Um questionamento a ser considerado e discutido é sobre a abrangência dessa classificação aos átomos de carbono, ou seja, se ela deve ser aplicada a todo e qualquer carbono, independentemente de sua hibridização. Se analisarmos os conceitos presentes nos livros de referência isoladamente, removendo-os do contexto em que eles são apresentados (caracterização de grupos alquilas), pode-se inferir que tal classificação seja válida para todo e qualquer carbono, tendo em vista que não há delimitações nos conceitos quanto ao tipo de hibridização daquele átomo. No entanto, ao se considerar o contexto em que essa classificação é construída e considerando-se as relações entre os aspectos do uso dessas terminologias na discussão de reações orgânicas, tal extensão não é necessariamente óbvia e pode gerar dúvidas ou obstáculos epistemológicos.

Como tanto as definições nos livros de referência quanto no Gold Book da IUPAC partem da caracterização dos grupos alquilas, que apresentam carbonos com hibridização sp3, o aluno poderia se questionar se esta classificação é válida apenas para esses tipos de carbono. Embora as funções largamente abordadas anteriormente (alcanos, álcoois e haletos de alquila) tenham seus conceitos atrelados ao carbono sp3, o mesmo não pode ser estendido aos carbocátions, carbânions e espécies radicalares. E é exatamente nesse ponto que encontramos, em alguns livros de referência, a associação dessa classificação com carbonos com outras hibridizações, tais como o “cátion vinílico primário/secundário” (BRUICE, 2017, p. 243; McMURRY, 2015, p. 318). Nenhum dos livros de referência abordam essa questão e, por conseguinte, devido à falta de maiores delimitações nos conceitos, geralmente é observada uma generalização, independentemente da hibridização do carbono.

A maioria dos livros de referência também se utiliza dessa classificação do carbono para os hidrogênios, utilizando-se dos termos “hidrogênio primário” para aqueles ligados a carbonos primários; “hidrogênio secundário” para aqueles ligados a um carbono secundário; e “hidrogênio terciário” para aqueles ligados a um carbono terciário (BRUICE, 2017; CLAYDEN et al., 2012; SOLOMONS et al., 2012; McMURRY, 2015). McMurry (2015) e Solomons et al. (2012) também fazem uso dos termos substratos primário, secundário e terciário ao abordar as reações de substituição nucleofílica, fazendo alusão ao tipo de carbono onde ocorrerá a substituição.
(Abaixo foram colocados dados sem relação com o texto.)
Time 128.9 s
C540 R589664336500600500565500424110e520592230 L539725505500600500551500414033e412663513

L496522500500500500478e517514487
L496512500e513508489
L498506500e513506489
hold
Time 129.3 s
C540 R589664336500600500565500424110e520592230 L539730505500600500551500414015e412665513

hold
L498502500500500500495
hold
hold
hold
De acordo com Jensen (2012), o primeiro registro da utilização dos qualificativos “primário”, “secundário” e “terciário” surgiu no livro Traité de chimie organique, do químico francês Charles Gerhardt, em 1856, no intuito de distinguir as aminas produzidas a partir de substituições progressivas dos átomos de hidrogênio da amônia por grupos alquilas (GERHARDT, 1856). Em 1864, o químico russo Aleksandr Butlerov, quem primeiro sintetizou o 2-metilpropan-2-ol, utilizou-se dessa terminologia para a descrição dos álcoois, seguindo uma sistemática similar à classificação das aminas (BUTLEROV, 1864). Por fim, Jensen (2012) afirma que apenas no final do século XIX houve a utilização desses termos associados aos átomos de carbono em uma cadeia carbônica, sendo o trabalho mais antigo por ele encontrado o de Schmidt (1904).

Historicamente, portanto, podemos compreender a dimensão dos processos classificatórios em Ciência: eles surgem como mecanismos para agrupar semelhanças e facilitar na explicação e compreensão de fenômenos. Clayden et al. (2005) ressaltam a relevância da classificação do carbono, pois, segundo os autores, ela facilita a compreensão e explicação das reações orgânicas.
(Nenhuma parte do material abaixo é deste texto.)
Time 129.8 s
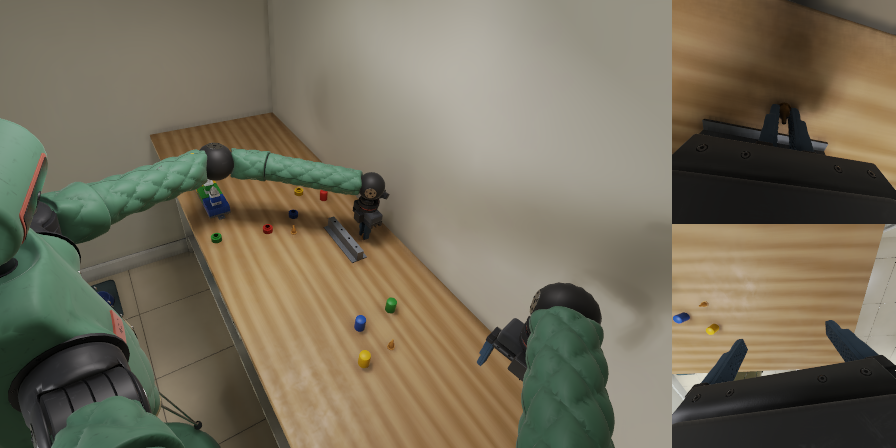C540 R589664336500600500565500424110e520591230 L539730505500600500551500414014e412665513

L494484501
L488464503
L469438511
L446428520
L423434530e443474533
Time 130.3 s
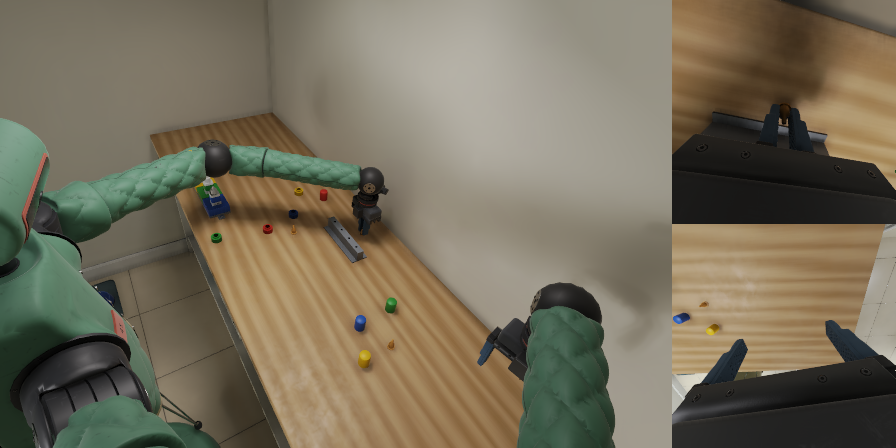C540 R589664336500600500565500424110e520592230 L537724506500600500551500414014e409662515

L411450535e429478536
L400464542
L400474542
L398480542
Esses termos [primário, secundário etc.] devem ser compreendidos como partes unitárias da estrutura de hidrocarbonetos e são mais do que maneiras úteis de escrever ou falar sobre química. Eles nos dizem algo fundamental sobre a molécula e os usaremos quando descrevermos reações (CLAYDEN et al., 2005, p. 30. Tradução nossa).
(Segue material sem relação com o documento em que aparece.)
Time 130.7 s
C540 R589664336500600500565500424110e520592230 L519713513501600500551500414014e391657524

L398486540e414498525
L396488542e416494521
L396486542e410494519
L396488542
McMurry (2015) também destaca a importância desses termos na Química Orgânica, atribuindo o real significado dessa classificação ao que ele chama de “segunda natureza”, citando o seguinte exemplo: “se nós dizemos que “ácido cítrico é um álcool terciário”, nós sabemos que ele apresenta a função álcool, com o grupo funcional OH ligado a um átomo de carbono que, por sua vez, está ligado a outros três átomos de carbono” (McMURRY, 2015, p. 86. Tradução nossa).

Em linhas gerais, entendermos a importância da classificação e seriação em Ciências é possibilitar agrupar características em comuns e que nos permitam sintetizar conhecimentos, facilitando a compreensão e a comunicação no âmbito acadêmico-científico. Logo, as classificações não podem ter um fim nelas mesmas, e é considerando esse aspecto que os livros didáticos devem ter cuidado na abordagem daquelas.

Metodologia

O presente trabalho pode ser classificado como uma pesquisa bibliográfica, do tipo exploratória, ou seja, um levantamento de informações que já foram coletadas cientificamente sobre um determinando assunto (TREINTA et al., 2014). Para este tipo de apuração acadêmica, é importante organizar todos os dados que serão utilizados, produzidos e publicados relacionados à investigação para o desenvolvimento do conhecimento. Lima e Mioto (2007, p. 38-44) afirmam que:

a pesquisa bibliográfica implica em um conjunto ordenado de procedimentos de busca por soluções, atento ao objeto de estudo; importante na produção do conhecimento científico capaz de gerar, especialmente em temas pouco explorados, a postulação de hipóteses ou interpretações que servirão de ponto de partida para outras pesquisas (LIMA; MIOTO, 2007, p. 38-44).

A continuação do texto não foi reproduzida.